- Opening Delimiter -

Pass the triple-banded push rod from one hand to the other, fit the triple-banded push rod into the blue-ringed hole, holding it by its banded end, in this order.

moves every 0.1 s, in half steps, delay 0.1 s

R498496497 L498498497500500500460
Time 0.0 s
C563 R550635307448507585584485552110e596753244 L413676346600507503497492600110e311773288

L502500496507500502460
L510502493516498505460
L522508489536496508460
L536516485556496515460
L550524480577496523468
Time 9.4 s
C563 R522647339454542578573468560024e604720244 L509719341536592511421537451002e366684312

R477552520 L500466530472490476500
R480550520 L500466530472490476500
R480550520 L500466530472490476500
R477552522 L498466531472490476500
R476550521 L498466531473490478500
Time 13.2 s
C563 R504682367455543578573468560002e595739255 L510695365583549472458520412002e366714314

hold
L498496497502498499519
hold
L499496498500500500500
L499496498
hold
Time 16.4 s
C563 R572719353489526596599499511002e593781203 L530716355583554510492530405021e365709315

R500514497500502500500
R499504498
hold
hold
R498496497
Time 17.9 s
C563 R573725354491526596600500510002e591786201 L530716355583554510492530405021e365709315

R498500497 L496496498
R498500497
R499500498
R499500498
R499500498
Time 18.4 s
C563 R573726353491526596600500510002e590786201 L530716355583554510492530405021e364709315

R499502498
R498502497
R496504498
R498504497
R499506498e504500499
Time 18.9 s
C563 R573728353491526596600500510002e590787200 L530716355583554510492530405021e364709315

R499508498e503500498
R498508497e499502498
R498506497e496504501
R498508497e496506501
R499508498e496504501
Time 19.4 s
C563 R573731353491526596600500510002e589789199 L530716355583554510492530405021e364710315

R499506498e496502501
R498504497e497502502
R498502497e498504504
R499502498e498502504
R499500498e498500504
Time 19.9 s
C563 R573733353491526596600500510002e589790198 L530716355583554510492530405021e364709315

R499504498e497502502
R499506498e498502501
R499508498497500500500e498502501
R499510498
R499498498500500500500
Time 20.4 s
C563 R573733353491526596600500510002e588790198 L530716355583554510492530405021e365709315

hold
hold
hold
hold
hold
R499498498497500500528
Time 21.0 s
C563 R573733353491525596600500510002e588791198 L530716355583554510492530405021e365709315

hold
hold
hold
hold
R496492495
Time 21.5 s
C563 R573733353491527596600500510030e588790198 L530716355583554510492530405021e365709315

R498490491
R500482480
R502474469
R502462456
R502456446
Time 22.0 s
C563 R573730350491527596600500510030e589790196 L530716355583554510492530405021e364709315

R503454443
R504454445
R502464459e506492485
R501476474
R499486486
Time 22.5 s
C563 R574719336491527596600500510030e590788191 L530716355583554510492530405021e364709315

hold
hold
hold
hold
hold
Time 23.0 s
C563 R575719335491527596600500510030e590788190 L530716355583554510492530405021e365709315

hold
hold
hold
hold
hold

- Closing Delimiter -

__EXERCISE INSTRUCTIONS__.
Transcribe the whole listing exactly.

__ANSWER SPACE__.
Pass the triple-banded push rod from one hand to the other, fit the triple-banded push rod into the blue-ringed hole, holding it by its banded end, in this order.

moves every 0.1 s, in half steps, delay 0.1 s

R498496497 L498498497500500500460
Time 0.0 s
C563 R550635307448507585584485552110e596753244 L413676346600507503497492600110e311773288

L502500496507500502460
L510502493516498505460
L522508489536496508460
L536516485556496515460
L550524480577496523468
Time 9.4 s
C563 R522647339454542578573468560024e604720244 L509719341536592511421537451002e366684312

R477552520 L500466530472490476500
R480550520 L500466530472490476500
R480550520 L500466530472490476500
R477552522 L498466531472490476500
R476550521 L498466531473490478500
Time 13.2 s
C563 R504682367455543578573468560002e595739255 L510695365583549472458520412002e366714314

hold
L498496497502498499519
hold
L499496498500500500500
L499496498
hold
Time 16.4 s
C563 R572719353489526596599499511002e593781203 L530716355583554510492530405021e365709315

R500514497500502500500
R499504498
hold
hold
R498496497
Time 17.9 s
C563 R573725354491526596600500510002e591786201 L530716355583554510492530405021e365709315

R498500497 L496496498
R498500497
R499500498
R499500498
R499500498
Time 18.4 s
C563 R573726353491526596600500510002e590786201 L530716355583554510492530405021e364709315

R499502498
R498502497
R496504498
R498504497
R499506498e504500499
Time 18.9 s
C563 R573728353491526596600500510002e590787200 L530716355583554510492530405021e364709315

R499508498e503500498
R498508497e499502498
R498506497e496504501
R498508497e496506501
R499508498e496504501
Time 19.4 s
C563 R573731353491526596600500510002e589789199 L530716355583554510492530405021e364710315

R499506498e496502501
R498504497e497502502
R498502497e498504504
R499502498e498502504
R499500498e498500504
Time 19.9 s
C563 R573733353491526596600500510002e589790198 L530716355583554510492530405021e364709315

R499504498e497502502
R499506498e498502501
R499508498497500500500e498502501
R499510498
R499498498500500500500
Time 20.4 s
C563 R573733353491526596600500510002e588790198 L530716355583554510492530405021e365709315

hold
hold
hold
hold
hold
R499498498497500500528
Time 21.0 s
C563 R573733353491525596600500510002e588791198 L530716355583554510492530405021e365709315

hold
hold
hold
hold
R496492495
Time 21.5 s
C563 R573733353491527596600500510030e588790198 L530716355583554510492530405021e365709315

R498490491
R500482480
R502474469
R502462456
R502456446
Time 22.0 s
C563 R573730350491527596600500510030e589790196 L530716355583554510492530405021e364709315

R503454443
R504454445
R502464459e506492485
R501476474
R499486486
Time 22.5 s
C563 R574719336491527596600500510030e590788191 L530716355583554510492530405021e364709315

hold
hold
hold
hold
hold
Time 23.0 s
C563 R575719335491527596600500510030e590788190 L530716355583554510492530405021e365709315

hold
hold
hold
hold
hold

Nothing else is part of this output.